Of course, getting this level of visibility requires more than just pushing sensor data to the cloud. It demands deliberate architecture, access control, and safeguards to prevent the exposure of sensitive operational data. We’ll get into that next.

Identifying and Warding off the Storm Clouds

As every OT operator or analyst knows all too well, when it comes to OT environments, even milliseconds of delay can be detrimental to someone’s safety. That’s why the network requirements and resources for any cloud services under consideration need to be carefully considered for each site.

Latency is another major concern when it comes to deploying cloud technologies in an OT environment, especially if it can impact normal operations.

A cloud connection can also increase the attack surface of your environment. Many OT systems were never designed with constant connectivity in mind. When these systems are brought online to support cloud-based workflows, they introduce new risks that traditional security controls may not fully mitigate. Legacy protocols, flat networks, and fragile configurations can become exposure points the moment external access is introduced.

Cloud services also introduce new configuration and access risks. Misconfigured assets or overly permissive defaults can expose sensitive data or grant unintended access to critical systems.
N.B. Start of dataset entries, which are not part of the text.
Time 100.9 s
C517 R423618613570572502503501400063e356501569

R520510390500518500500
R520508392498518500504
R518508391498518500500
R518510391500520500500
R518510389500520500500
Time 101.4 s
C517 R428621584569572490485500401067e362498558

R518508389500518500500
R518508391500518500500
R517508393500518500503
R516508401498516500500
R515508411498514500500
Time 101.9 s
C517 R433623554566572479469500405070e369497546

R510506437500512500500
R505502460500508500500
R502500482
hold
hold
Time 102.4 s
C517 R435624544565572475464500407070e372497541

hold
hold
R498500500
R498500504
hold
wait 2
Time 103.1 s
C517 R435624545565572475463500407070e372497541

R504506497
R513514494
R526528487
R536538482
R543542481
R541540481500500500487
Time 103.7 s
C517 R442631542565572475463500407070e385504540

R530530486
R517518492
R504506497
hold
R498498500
Every cloud-connected resource must be tightly controlled, monitored, and mapped to clear policies. Without that discipline, the convenience of the cloud can quietly become a liability.

The most dangerous scenario is also the most obvious: someone outside the organization gaining control or influence over operational systems through remote access. Whether it is a malicious actor or an accidental permissions issue, the risk is the same: systems behaving in unpredictable or unsafe ways because control has shifted beyond your perimeter.
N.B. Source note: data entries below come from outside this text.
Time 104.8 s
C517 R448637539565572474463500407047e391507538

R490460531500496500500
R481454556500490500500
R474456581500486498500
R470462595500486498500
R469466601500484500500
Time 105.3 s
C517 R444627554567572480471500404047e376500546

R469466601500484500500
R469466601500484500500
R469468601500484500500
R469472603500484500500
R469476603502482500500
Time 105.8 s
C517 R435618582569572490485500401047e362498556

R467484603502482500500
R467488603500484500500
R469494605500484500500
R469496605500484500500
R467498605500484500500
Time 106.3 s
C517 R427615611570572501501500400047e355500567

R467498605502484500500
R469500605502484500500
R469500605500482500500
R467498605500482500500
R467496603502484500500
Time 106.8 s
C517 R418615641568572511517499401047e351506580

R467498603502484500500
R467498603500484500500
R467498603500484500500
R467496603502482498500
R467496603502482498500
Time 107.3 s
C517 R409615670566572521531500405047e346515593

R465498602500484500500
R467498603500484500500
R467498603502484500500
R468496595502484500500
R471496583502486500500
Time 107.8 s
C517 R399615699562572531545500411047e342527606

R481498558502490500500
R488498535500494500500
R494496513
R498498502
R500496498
Cloud dependencies can also become operational chokepoints. If a cloud service goes down, whether from an attack, misconfiguration, or vendor-side failure, and your architecture depends on it to function, you now have a single point of failure at the heart of your process.

This is why organizations must have response and recovery plans in place to ensure unauthorized access can be stopped and that operations can continue, even if any cloud-based services are unavailable.

Safely Navigating the Cloud(s) in Your Environment

The truth is, cloud-like functionality already exists in many industrial environments, even if it is not labeled as such. If your systems are sending data off-site or to enterprise networks for centralized monitoring, analysis, or storage, you are already operating in a hybrid model.

Many OEMs now ship equipment with remote support, telemetry collection, or predictive maintenance features built in. These functions often rely on internet-based communication to share data across geographies, whether to the vendor’s environment or your internal systems. In practice, these are cloud-adjacent capabilities, and they come with the same considerations around connectivity, control, and risk.

Certain vendors have machines and devices configured to allow for the ability to monitor telemetry data from specific machines or sets of machines across large geographical locations. This configuration can enable remote support, predictive maintenance windows, and other optimization opportunities. This, too, is similar to the visibility offered by some cloud services.

Industrial systems are becoming increasingly connected, and the internet is often the default means of connectivity. Pretending the cloud is not part of your environment will not make it go away, and ignoring it will not make it safer.

So what can you do? Instead of writing off the cloud entirely, the more innovative approach is to understand where and how it is being used, then define the controls needed to keep it secure. Any connection that allows operational data to leave the environment or enables remote access should be tracked, monitored, and governed by policy. This includes vendor support tunnels, telemetry relays, and remote dashboards.

Cloud can bring value. But in OT, value should never come at the cost of safety or reliability. With the right safeguards in place, cloud capabilities can enhance resilience and efficiency, without compromising the integrity of your operations.